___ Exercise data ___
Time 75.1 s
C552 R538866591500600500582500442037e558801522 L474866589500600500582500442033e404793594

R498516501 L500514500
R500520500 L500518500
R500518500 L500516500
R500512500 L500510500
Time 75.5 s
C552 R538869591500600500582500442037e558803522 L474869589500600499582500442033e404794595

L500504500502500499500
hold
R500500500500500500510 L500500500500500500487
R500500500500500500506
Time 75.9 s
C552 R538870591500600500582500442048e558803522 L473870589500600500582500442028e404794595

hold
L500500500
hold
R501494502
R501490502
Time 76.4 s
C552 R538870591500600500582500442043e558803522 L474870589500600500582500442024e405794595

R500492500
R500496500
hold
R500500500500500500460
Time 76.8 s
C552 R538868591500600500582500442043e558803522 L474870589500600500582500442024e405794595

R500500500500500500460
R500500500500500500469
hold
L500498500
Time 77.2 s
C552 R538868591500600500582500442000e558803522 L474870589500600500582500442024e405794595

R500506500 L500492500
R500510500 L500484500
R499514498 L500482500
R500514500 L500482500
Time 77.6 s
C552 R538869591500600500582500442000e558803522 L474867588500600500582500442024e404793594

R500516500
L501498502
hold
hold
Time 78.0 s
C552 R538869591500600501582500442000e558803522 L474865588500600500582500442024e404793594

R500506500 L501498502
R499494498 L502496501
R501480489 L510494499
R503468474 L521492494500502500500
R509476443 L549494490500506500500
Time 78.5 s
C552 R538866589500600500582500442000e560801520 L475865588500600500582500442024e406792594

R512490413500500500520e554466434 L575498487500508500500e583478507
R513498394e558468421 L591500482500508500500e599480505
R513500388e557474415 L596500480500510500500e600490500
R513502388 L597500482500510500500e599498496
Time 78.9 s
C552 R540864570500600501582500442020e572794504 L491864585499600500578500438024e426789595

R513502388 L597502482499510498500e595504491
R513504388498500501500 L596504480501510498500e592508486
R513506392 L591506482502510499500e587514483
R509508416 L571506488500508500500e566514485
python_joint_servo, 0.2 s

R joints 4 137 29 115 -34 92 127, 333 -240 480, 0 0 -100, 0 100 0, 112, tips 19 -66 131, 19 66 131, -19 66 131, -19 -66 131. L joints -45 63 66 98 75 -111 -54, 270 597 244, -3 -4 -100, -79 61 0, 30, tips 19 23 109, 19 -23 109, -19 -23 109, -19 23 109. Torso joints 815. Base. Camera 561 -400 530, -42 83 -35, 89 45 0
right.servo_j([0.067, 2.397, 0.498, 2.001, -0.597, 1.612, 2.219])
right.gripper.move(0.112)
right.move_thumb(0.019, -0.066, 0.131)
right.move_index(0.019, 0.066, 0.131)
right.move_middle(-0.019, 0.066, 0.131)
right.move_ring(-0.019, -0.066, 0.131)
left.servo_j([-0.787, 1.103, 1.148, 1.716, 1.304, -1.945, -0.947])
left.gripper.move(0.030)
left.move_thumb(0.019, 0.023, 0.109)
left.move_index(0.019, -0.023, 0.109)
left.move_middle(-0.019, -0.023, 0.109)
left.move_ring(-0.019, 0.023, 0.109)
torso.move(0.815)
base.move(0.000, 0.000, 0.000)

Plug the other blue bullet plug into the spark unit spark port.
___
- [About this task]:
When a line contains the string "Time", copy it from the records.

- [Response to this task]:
Time 75.1 s
Time 75.5 s
Time 75.9 s
Time 76.4 s
Time 76.8 s
Time 77.2 s
Time 77.6 s
Time 78.0 s
Time 78.5 s
Time 78.9 s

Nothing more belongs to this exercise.